Climate data for Grono, elevation 324 m (1,063 ft), (1991–2020)
| Month | Jan | Feb | Mar | Apr | May | Jun | Jul | Aug | Sep | Oct | Nov | Dec | Year |
| Mean daily maximum °C (°F) | 6.0 (42.8) | 8.8 (47.8) | 14.0 (57.2) | 17.6 (63.7) | 21.2 (70.2) | 25.2 (77.4) | 27.5 (81.5) | 26.8 (80.2) | 22.0 (71.6) | 16.7 (62.1) | 10.6 (51.1) | 6.1 (43.0) | 16.9 (62.4) |
| Daily mean °C (°F) | 0.8 (33.4) | 2.8 (37.0) | 7.3 (45.1) | 11.0 (51.8) | 14.8 (58.6) | 18.5 (65.3) | 20.4 (68.7) | 19.9 (67.8) | 15.6 (60.1) | 11.0 (51.8) | 5.7 (42.3) | 1.2 (34.2) | 10.8 (51.4) |
| Mean daily minimum °C (°F) | −2.5 (27.5) | −1.4 (29.5) | 2.1 (35.8) | 5.3 (41.5) | 9.2 (48.6) | 13.0 (55.4) | 14.7 (58.5) | 14.7 (58.5) | 11.1 (52.0) | 7.1 (44.8) | 2.3 (36.1) | −1.9 (28.6) | 6.1 (43.0) |
| Average precipitation mm (inches) | 58.0 (2.28) | 48.9 (1.93) | 62.4 (2.46) | 106.4 (4.19) | 142.3 (5.60) | 154.4 (6.08) | 144.8 (5.70) | 163.6 (6.44) | 137.7 (5.42) | 134.1 (5.28) | 147.3 (5.80) | 71.1 (2.80) | 1,371 (53.98) |
| Average snowfall cm (inches) | 24.5 (9.6) | 10.4 (4.1) | 5.0 (2.0) | 0.7 (0.3) | 0.0 (0.0) | 0.0 (0.0) | 0.0 (0.0) | 0.0 (0.0) | 0.0 (0.0) | 0.4 (0.2) | 3.7 (1.5) | 19.0 (7.5) | 63.7 (25.1) |
| Average precipitation days (≥ 1.0 mm) | 5.4 | 4.6 | 5.9 | 8.7 | 12.1 | 10.8 | 9.8 | 10.6 | 8.5 | 8.5 | 8.8 | 6.0 | 99.7 |
| Average snowy days (≥ 1.0 cm) | 2.3 | 2.0 | 0.8 | 0.2 | 0.0 | 0.0 | 0.0 | 0.0 | 0.0 | 0.1 | 0.7 | 2.2 | 8.3 |
| Average relative humidity (%) | 72 | 65 | 61 | 64 | 71 | 72 | 71 | 74 | 77 | 82 | 78 | 75 | 72 |
Source 1: NOAA
Source 2: MeteoSwiss (snow 1981–2010)

==Economy==
Grono is an industrial-tertiary municipality, a municipality where agriculture and manufacturing play a minor role in the economy. As of In 2014 2014, there were a total of 825 people employed in the municipality. Of these, a total of 6 people worked in 5 businesses in the primary economic sector. The secondary sector employed 343 workers in 35 separate businesses. A minority (21.3%) of the secondary sector employees worked in very small businesses. There were 7 small businesses with a total of 214 employees and one mid-sized business with a total of 56 employees. Finally, the tertiary sector provided 476 jobs in 131 businesses. There were two mid-sized businesses with a total of 137 employees. In 2014 a total of 2.% of the population received social assistance.

==Politics==
In the 2015 federal election the most popular party was the SVP with 41.0% of the vote. The next three most popular parties were the SP (21.5%), the CVP (18.7%) and the FDP (10.3%). In the federal election, a total of 212 votes were cast, and the voter turnout was 35.7%. The 2015 election saw a large change in the voting when compared to 2011. The percentage that the CVP received dropped from 29.2% to 18.7%, while the percentage of the vote received by the SVP increased sharply from 22.2% in 2011 to 41.0%.

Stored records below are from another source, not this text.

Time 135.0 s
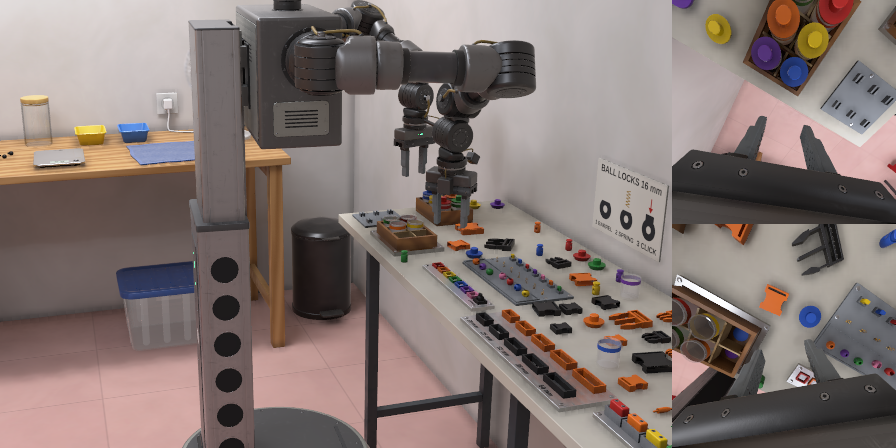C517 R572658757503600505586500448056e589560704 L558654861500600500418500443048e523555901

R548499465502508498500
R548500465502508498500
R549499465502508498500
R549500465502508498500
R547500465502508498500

In the 2007 federal election the most popular party was the SVP which received 32.6% of the vote. The next three most popular parties were the SP (29.1%), the CVP (26.7%) and the FDP (10.9%).

==Education==
In Grono about 56.4% of the population (between age 25–64) have completed either non-mandatory upper secondary education or additional higher education (either university or a Fachhochschule).

==Crime==
In 2014 the crime rate, of the over 200 crimes listed in the Swiss Criminal Code (running from murder, robbery and assault to accepting bribes and election fraud), in Grono was 50.2 per thousand residents, slightly lower than the national average (64.6 per thousand). There were no drug crimes nor violations of immigration, visa and work permit laws.